种族现实主义者们喜欢使用的平均 IQ 地图
D. 收养研究 (adoption study) 显示,即使黑人和白人儿童都在白人中产阶级家庭中长大,黑人儿童还是平均比白人儿童低17个智商点。[4]
E. IQ的遗传度 (Heritability) 很高:在成年人中可以达到70—80%。[5]
F. 正是因为非洲人智力低下才陷入了贫困和落后。因此不能用环境不利来当借口给天生缺陷做辩护。

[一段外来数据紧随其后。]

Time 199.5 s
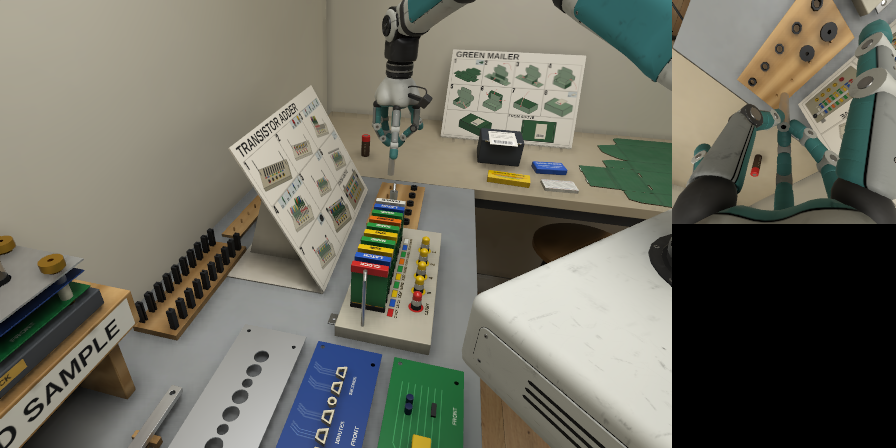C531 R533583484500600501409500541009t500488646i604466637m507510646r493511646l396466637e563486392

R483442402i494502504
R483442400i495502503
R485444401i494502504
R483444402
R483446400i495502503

上述论点里,除了B和F以外,都是准确的。乍看之下,这似乎证实了科学种族主义的核心观点。但是真的是这样吗?本文将从三个角度提出质疑,并对 A-F 论点进行逐条回应:首先是理论方面,分析 IQ 概念的模糊性和智力测试的局限;其次是对上述的收养研究进行梳理和解释;最后是对于种族划分、科学话语与权力等预设前提的反思。需要注意的是,本文并没有试图证明不同群体之间完全没有基因上的智力差异 —— 这远远超出了本文范围。
本文的目的更为狭窄:指出现有的研究结果并不完备,不足以支撑科学种族主义的观点,且其前提假设也非常可疑。
智商的理论误区:
IQ与资本主义社会
智商在普遍观念中似乎是天生、客观、不变的,但事实上远非如此。我们首先追根溯源,从智商概念本身切入。
智商的定义……存在吗?
前文所述的种族现实主义论点A,就它使用的术语 — 信度 — 而言,没有事实错误,但是它却掩盖了智商概念的模糊性与争议。信度 (Reliability) 和效度 (Validity) 是截然不同的概念:信度测量的是一个测试是否可以再现 (replicate),也就是重复多次是否结果相近;而效度是指一个测试在何种程度上反映了它想要测量的那个概念。而IQ概念正是在效度上受到挑战——虽然它想要测量天生智能,但我们并不清楚它到底在测量什么。打个比方:你发现了一个声称能够探测空中魔法场强度的神秘仪器。在同一地点开启它114514次,都显示了大致相同的读数。但是,这本身并不能告诉你,这个仪器真的在测量魔法场,而不是在测量气压或温度。
这是因为,IQ测试的构建难以真实地反映对智力的定义。而智力(intelligence)究竟如何构成、代表着什么意义,仍是学界纠缠不清的问题。一些学者认为,存在一个智力的一般因素(标记为 g 因子),一个人的各类智能(比如运算能力、图形能力、工作记忆等)是它的不同分支,可以综合成单一的g值。[6] 此理论当下在学界最为流行,虽然不同的模型也存在,比如加德纳(Gardner)的多元智能理论:有8个互相无关的智力,包含言语、逻辑、音乐、视觉、动觉等。[7] 即便如此,心理学家们对g是什么也各执己见:g 因子或反映了脑神经的工作速度,[8] 或代表广义抽象推理能力,[9] 或仅是一种统计规律性,[10] 等等。
IQ得分被人为规定为标准的正态分布
同时,IQ测试的分数是一个相对值,[11] 没有客观参照系 —— IQ115 仅仅说明应试者得分高于总人口的84%。115是人为规定的统计性的数字,会随着平均分的变化而变化,不像身高170cm或体重74kg那样对应着某个客观不变的值。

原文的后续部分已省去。